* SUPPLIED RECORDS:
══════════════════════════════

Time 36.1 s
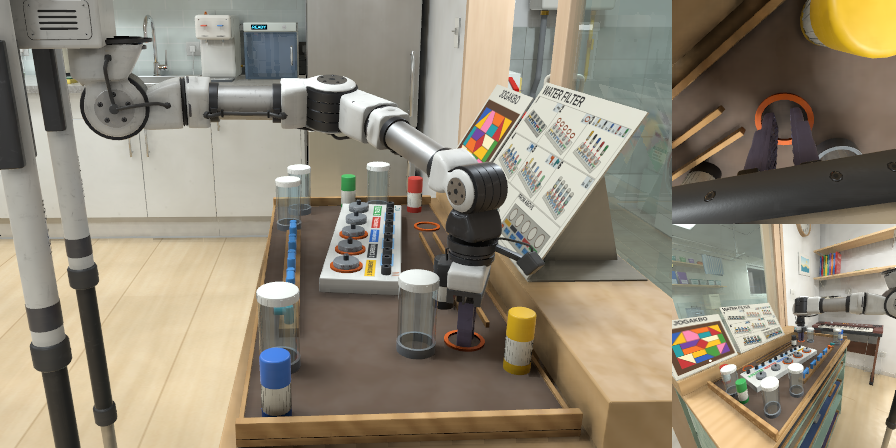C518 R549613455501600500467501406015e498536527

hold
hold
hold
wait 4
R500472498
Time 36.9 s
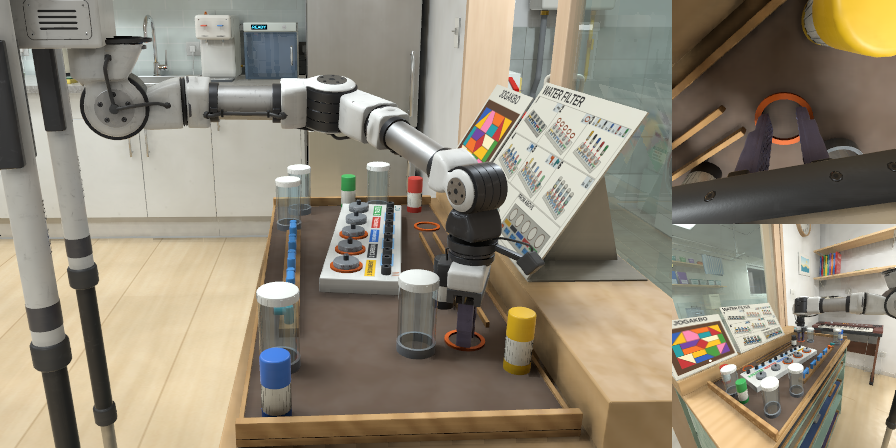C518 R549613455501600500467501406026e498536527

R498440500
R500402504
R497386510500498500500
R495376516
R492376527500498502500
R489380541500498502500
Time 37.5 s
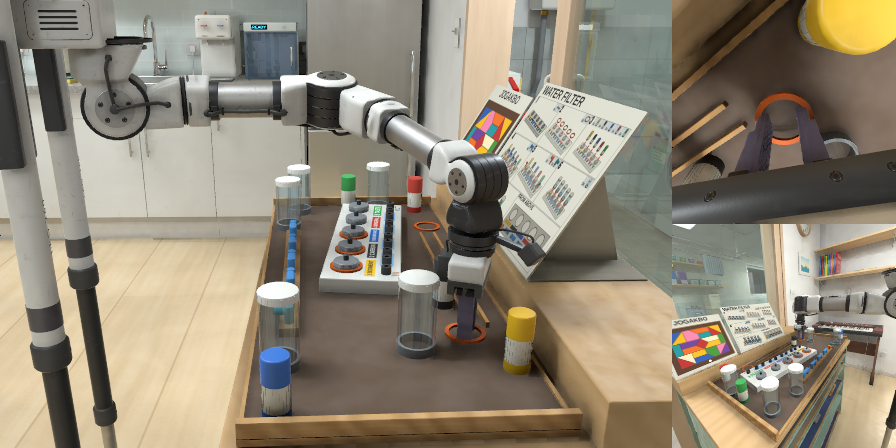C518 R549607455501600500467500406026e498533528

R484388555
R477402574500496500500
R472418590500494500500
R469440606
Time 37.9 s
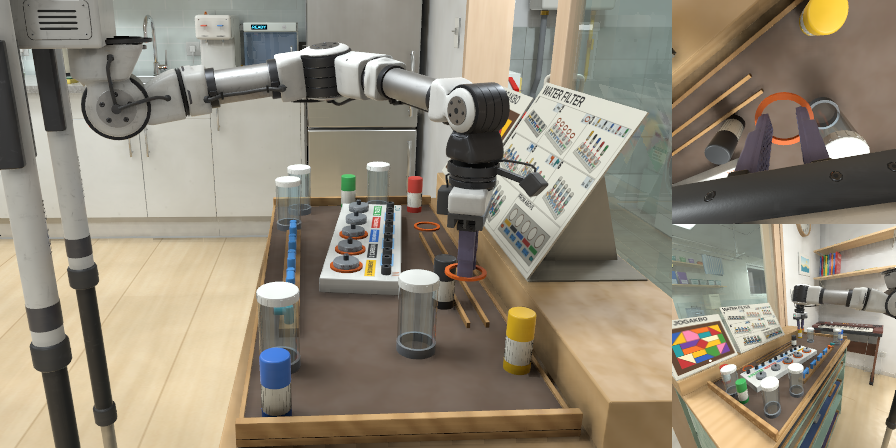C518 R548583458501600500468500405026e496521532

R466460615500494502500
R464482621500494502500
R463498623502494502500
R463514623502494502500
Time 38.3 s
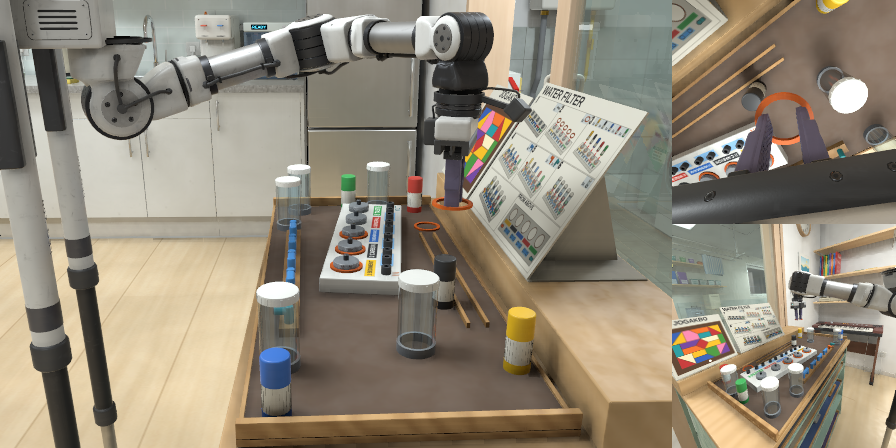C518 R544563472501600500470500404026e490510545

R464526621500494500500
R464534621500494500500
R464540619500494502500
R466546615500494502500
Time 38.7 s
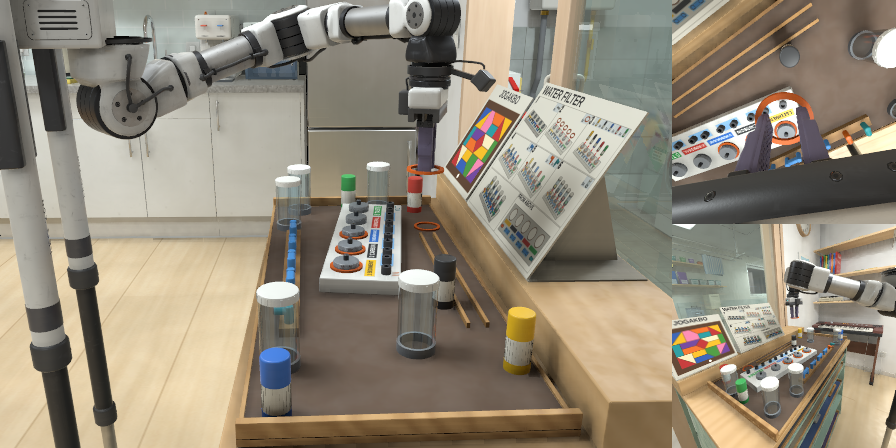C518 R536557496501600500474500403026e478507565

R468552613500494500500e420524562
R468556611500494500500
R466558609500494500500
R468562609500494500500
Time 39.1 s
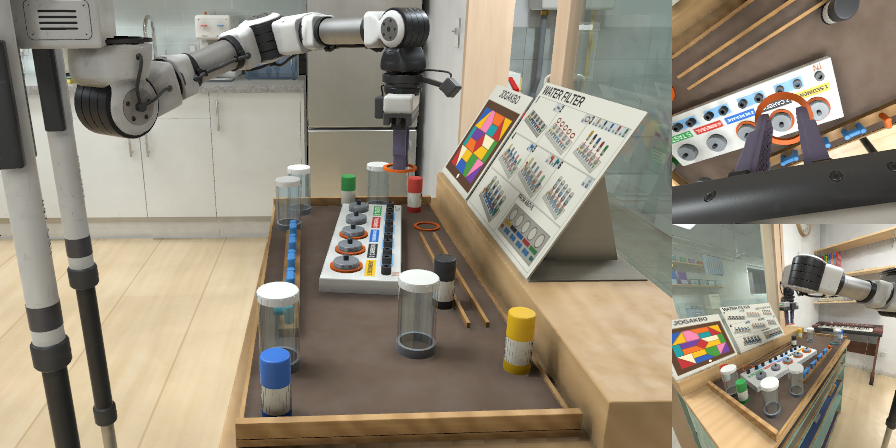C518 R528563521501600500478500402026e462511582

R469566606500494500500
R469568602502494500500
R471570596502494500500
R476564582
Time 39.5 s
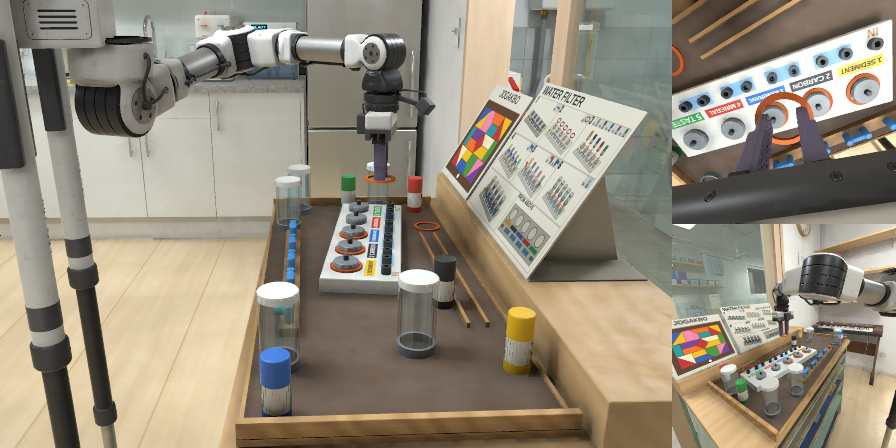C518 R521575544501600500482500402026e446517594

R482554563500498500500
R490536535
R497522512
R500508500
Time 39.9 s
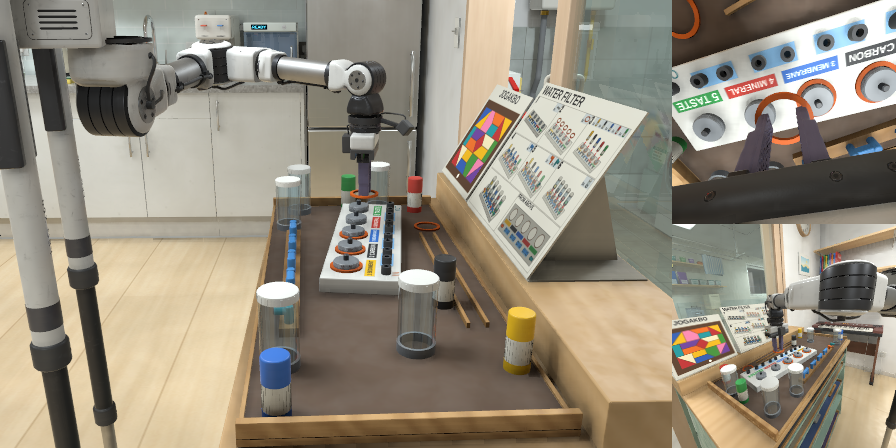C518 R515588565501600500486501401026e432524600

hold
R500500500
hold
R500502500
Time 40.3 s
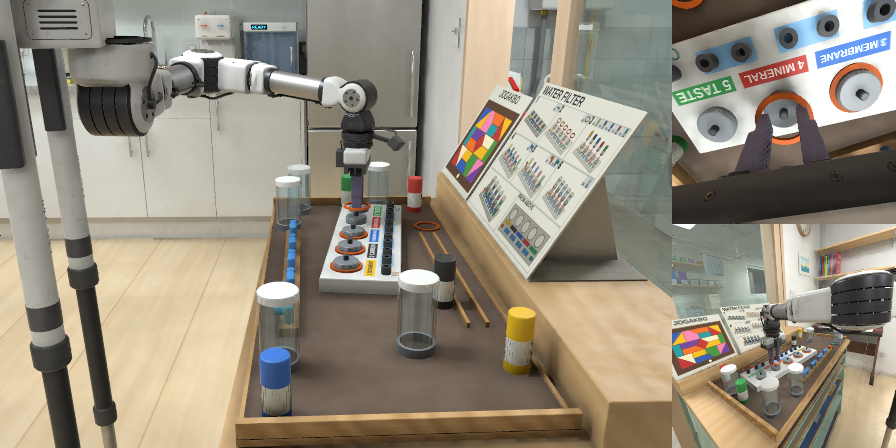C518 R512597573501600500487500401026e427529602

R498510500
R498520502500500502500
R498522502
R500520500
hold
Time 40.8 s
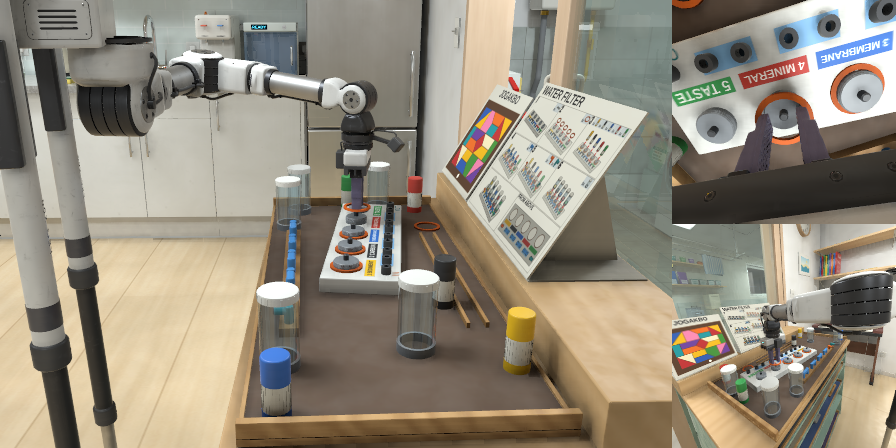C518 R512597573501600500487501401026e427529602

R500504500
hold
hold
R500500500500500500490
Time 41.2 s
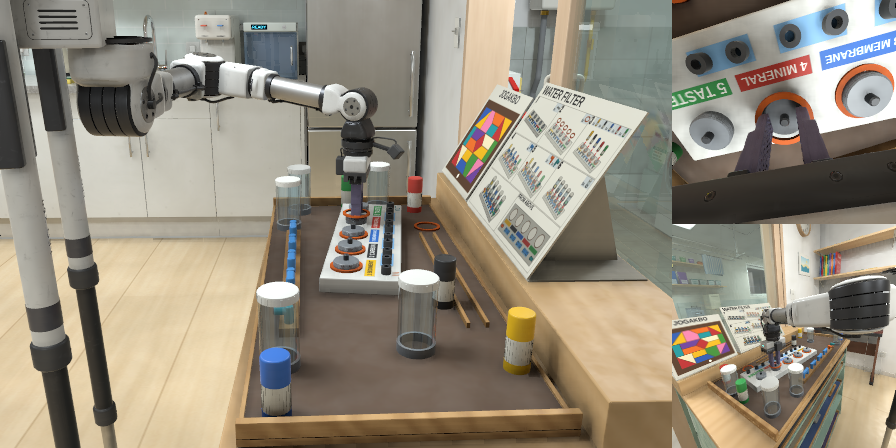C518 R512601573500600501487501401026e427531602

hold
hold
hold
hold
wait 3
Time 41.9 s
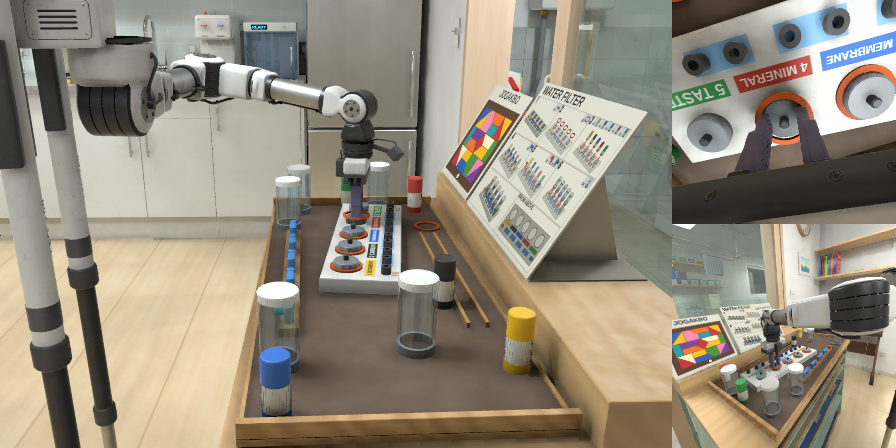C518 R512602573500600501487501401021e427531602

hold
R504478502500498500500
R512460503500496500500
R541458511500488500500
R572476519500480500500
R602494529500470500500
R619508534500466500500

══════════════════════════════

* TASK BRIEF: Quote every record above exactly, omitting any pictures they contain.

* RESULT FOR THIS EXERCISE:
Time 36.1 s
C518 R549613455501600500467501406015e498536527

hold
hold
hold
wait 4
R500472498
Time 36.9 s
C518 R549613455501600500467501406026e498536527

R498440500
R500402504
R497386510500498500500
R495376516
R492376527500498502500
R489380541500498502500
Time 37.5 s
C518 R549607455501600500467500406026e498533528

R484388555
R477402574500496500500
R472418590500494500500
R469440606
Time 37.9 s
C518 R548583458501600500468500405026e496521532

R466460615500494502500
R464482621500494502500
R463498623502494502500
R463514623502494502500
Time 38.3 s
C518 R544563472501600500470500404026e490510545

R464526621500494500500
R464534621500494500500
R464540619500494502500
R466546615500494502500
Time 38.7 s
C518 R536557496501600500474500403026e478507565

R468552613500494500500e420524562
R468556611500494500500
R466558609500494500500
R468562609500494500500
Time 39.1 s
C518 R528563521501600500478500402026e462511582

R469566606500494500500
R469568602502494500500
R471570596502494500500
R476564582
Time 39.5 s
C518 R521575544501600500482500402026e446517594

R482554563500498500500
R490536535
R497522512
R500508500
Time 39.9 s
C518 R515588565501600500486501401026e432524600

hold
R500500500
hold
R500502500
Time 40.3 s
C518 R512597573501600500487500401026e427529602

R498510500
R498520502500500502500
R498522502
R500520500
hold
Time 40.8 s
C518 R512597573501600500487501401026e427529602

R500504500
hold
hold
R500500500500500500490
Time 41.2 s
C518 R512601573500600501487501401026e427531602

hold
hold
hold
hold
wait 3
Time 41.9 s
C518 R512602573500600501487501401021e427531602

hold
R504478502500498500500
R512460503500496500500
R541458511500488500500
R572476519500480500500
R602494529500470500500
R619508534500466500500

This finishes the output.